- Born: 29 July 1977 (age 48) Ratnapura, Sabaragamuwa, Sri Lanka
- Occupation: Filmmaker
- Years active: 2003–present

= Vimukthi Jayasundara =

Sri Lankan film director

Kala Keerthi Vimukthi Jayasundara (විමුක්ති ජයසුන්දර) is a Sri Lankan filmmaker, critic and a visual artist. Jayasundara is the first Sri Lankan to win the Caméra d'Or, in 2005.

==Life and career==
Vimukthi Jayasundara was born in Ratnapura, Sri Lanka but comes from Galle. He attended Mahinda College, and the Film and Television Institute of India in Pune.

==Filmography==

| Year | Title | Credited as |  |  | Notes | Ref(s) |
| Director | Producer | Writer |
| 2003 | Vide pour l'amour | Yes | No | Yes | Short Film |  |
| 2005 | The Forsaken Land, Sulanga Enu Pinisa | Yes | No | Yes | Directorial Debut |  |
| 2009 | Ahasin Wetei | Yes | No | Yes |  |  |
| 2011 | Chatrak | Yes | No | No | Screened at Directors’ Fortnight at the 2011 Cannes Film Festival |  |
| 2011 | How Far 2 Heaven? | No | Yes | No | Documentary |  |
| 2011 | 60 Seconds of Solitude in Year Zero | Yes | No | No | Anthology film consisting of 60 directors |  |
| 2012 | Light in the Yellow Breathing Space | Yes | No | Yes | Short Film |  |
| 2012 | Jeonju Digital Project 2012 | Yes | No | No | Anthology film co-directed with Ying Liang & Raya Martin Segment: "Light in the Yellow Breathing Space" |  |
| 2014 | Taprobana | No | Yes | Yes | Short Film |  |
| 2015 | Sulanga Gini Aran | Yes | Yes | Yes |  |  |
| 2015 | Elephant | No | Executive | No | Short Film |  |
| 2018 | Thundenek | Yes | No | Yes | Segment: "Him" Co-written with Asoka Handagama & Prasanna Vithanage Marketed as Her.

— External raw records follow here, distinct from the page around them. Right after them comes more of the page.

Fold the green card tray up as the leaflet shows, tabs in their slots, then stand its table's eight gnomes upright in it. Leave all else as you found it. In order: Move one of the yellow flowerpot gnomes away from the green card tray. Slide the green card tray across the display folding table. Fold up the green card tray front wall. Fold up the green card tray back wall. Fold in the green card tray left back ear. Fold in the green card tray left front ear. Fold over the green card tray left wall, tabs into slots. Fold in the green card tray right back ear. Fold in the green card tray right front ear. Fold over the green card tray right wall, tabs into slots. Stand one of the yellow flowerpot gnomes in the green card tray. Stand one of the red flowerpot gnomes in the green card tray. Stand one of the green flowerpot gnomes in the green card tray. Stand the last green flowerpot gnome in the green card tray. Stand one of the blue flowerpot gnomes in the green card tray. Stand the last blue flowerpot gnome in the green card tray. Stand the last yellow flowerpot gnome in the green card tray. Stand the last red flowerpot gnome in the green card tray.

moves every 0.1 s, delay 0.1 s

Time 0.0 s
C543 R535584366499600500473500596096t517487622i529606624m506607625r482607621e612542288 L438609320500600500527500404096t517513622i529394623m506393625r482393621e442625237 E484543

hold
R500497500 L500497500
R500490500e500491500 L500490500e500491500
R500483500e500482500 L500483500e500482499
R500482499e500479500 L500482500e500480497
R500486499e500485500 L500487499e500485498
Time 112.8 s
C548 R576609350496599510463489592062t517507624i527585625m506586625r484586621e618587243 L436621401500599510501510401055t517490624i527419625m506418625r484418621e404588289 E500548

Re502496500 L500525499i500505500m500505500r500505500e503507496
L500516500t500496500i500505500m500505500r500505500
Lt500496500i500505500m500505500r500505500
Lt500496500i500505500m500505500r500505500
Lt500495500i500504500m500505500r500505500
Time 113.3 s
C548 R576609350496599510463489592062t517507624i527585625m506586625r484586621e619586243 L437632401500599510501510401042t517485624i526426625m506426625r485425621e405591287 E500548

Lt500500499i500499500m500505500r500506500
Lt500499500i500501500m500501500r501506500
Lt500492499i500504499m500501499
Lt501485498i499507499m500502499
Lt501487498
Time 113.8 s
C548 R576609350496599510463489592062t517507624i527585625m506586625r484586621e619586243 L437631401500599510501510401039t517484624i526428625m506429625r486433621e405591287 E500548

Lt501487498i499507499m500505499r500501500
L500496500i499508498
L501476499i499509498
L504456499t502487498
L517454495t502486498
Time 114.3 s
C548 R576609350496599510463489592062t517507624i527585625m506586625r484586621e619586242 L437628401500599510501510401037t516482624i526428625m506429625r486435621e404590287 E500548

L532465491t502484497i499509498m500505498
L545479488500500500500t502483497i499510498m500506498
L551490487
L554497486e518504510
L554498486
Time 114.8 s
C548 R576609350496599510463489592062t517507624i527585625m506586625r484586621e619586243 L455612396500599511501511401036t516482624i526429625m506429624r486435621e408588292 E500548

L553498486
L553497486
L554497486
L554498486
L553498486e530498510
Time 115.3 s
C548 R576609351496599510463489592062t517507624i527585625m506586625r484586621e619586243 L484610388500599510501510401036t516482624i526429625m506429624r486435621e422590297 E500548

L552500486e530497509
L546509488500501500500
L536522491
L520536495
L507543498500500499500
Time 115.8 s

Him. The Other |  |
| 2019 | Sulanga Apa Ragena Yavi | No | Executive | No |  |  |
| 2025 | Spying Stars | Yes | No | Yes | Compete at the BFF |  |

Key
| † | Denotes films that have not yet been released |

===Acting roles===

| Year | Title | Role | Notes |
|---|---|---|---|
| 2012 | Matha | Kamal |  |
| 2016 | Nimnayaka Hudekalawa | Vishva's Friend |  |
| 2017 | How to Become a Filmmaker with 10 Dollars | Himself | Documentary |

==Awards==
In 2005, Jayasundara received Caméra d'Or award at the Cannes Film Festival for the Best Debut Director for his film Sulanga Enu Pinisa.

===Accolades===
- 2021 – Jury member at 52nd International Film Festival of India, Goa.